NLU powers chatbots, enabling them to engage in natural language conversations with users through text or voice. It involves processes such as feature extraction, classification, entity linking, and knowledge management to provide effective answers to user queries.

NLU assists in understanding the sentiment behind customer feedback, providing businesses with valuable insights to improve products and services. Intelligent personal assistants, driven by NLU, contribute to customer service by handling frequently asked questions and assisting users in a more human-like manner.

Content Recommendation

NLU helps in understanding user preferences by analyzing natural language expressions and improving the accuracy of content recommendations. NLU is employed for customer sentiment analysis, helping organizations parse through social media comments to determine the overall sentiment (positive or negative) toward the company or its products.

It also aids in understanding user intent by analyzing terms and phrases entered into a website’s search bar, providing insights into what customers are looking for.

Interactive Voice Response (IVR) and Message Routing

Interactive-Voice-Response-IVR-and-Message-Routing

NLU enhances IVR systems by allowing users to interact with the phone system via voice, converting spoken words into text, and parsing the grammatical structure to determine the caller’s intent.

The inclusion of NLU in IVR systems makes self-service and call routing more intuitive and responsive to natural language queries.

Email Filtering and Risk Analysis

NLU assists in analyzing the content and context of emails to identify and filter out spam. It helps categorize emails based on their content, ensuring that they are organized and easily accessible to users.

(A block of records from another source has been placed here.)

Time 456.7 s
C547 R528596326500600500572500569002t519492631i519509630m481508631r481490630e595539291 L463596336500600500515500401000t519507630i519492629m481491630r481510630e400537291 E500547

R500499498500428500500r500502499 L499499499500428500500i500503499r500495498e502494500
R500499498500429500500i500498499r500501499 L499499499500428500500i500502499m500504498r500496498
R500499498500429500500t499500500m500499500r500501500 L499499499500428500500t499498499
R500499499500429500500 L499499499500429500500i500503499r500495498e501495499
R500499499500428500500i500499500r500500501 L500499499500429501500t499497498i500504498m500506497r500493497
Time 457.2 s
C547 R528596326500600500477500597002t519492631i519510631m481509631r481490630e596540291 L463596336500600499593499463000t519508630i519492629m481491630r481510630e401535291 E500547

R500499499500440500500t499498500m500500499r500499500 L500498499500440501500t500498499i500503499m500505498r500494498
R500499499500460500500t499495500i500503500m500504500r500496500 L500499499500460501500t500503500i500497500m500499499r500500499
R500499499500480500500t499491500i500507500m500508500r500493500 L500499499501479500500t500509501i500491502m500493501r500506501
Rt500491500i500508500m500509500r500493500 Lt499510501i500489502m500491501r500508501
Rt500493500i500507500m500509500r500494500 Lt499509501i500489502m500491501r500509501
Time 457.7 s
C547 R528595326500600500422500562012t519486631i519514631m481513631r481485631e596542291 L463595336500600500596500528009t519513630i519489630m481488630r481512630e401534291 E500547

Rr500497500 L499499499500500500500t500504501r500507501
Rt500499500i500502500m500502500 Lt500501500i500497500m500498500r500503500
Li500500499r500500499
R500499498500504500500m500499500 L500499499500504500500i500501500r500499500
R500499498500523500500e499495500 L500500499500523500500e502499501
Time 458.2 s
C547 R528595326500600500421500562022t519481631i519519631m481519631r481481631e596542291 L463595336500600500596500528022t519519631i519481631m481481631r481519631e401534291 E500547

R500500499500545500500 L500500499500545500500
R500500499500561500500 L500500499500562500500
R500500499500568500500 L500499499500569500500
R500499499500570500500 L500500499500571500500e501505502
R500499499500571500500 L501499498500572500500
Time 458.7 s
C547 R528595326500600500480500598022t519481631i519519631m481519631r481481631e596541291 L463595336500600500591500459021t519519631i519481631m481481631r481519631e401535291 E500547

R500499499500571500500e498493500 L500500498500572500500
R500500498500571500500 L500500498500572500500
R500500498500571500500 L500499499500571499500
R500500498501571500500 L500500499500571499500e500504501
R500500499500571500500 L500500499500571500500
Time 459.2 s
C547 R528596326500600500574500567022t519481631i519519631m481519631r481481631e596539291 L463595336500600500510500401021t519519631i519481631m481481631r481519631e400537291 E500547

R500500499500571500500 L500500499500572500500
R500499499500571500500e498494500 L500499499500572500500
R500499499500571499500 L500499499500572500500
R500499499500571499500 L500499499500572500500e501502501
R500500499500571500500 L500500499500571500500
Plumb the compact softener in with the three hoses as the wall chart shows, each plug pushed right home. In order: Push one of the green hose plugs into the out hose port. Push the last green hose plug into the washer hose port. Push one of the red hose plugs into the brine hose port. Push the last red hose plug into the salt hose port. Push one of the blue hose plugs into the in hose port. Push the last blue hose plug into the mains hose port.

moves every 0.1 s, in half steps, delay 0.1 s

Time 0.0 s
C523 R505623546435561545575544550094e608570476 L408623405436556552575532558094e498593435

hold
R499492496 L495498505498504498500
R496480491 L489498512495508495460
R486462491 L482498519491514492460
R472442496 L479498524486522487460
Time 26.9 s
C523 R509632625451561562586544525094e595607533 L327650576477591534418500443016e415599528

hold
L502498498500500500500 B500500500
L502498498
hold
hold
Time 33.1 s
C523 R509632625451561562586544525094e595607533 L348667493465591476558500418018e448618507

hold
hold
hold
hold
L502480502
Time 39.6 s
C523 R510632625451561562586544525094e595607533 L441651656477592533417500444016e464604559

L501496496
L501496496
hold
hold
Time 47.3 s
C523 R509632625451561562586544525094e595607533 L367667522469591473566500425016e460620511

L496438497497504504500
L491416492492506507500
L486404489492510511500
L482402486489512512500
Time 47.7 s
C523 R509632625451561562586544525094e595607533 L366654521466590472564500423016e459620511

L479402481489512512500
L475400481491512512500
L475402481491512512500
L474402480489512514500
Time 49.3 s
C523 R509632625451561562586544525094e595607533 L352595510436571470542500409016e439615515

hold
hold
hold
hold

NLU is used to analyze the natural language content in workplace communications, identifying potential risks, compliance issues, or inappropriate language.

Final Words

In recent years, the fields of Natural Language Processing (NLP) and NLU have seen significant improvement, and we are incorporating them into our daily lives. Natural Language Understanding (NLU) is an important part of AI, with numerous real-life applications such as AI assistants, email filtering, content recommendation, customer support, and many more.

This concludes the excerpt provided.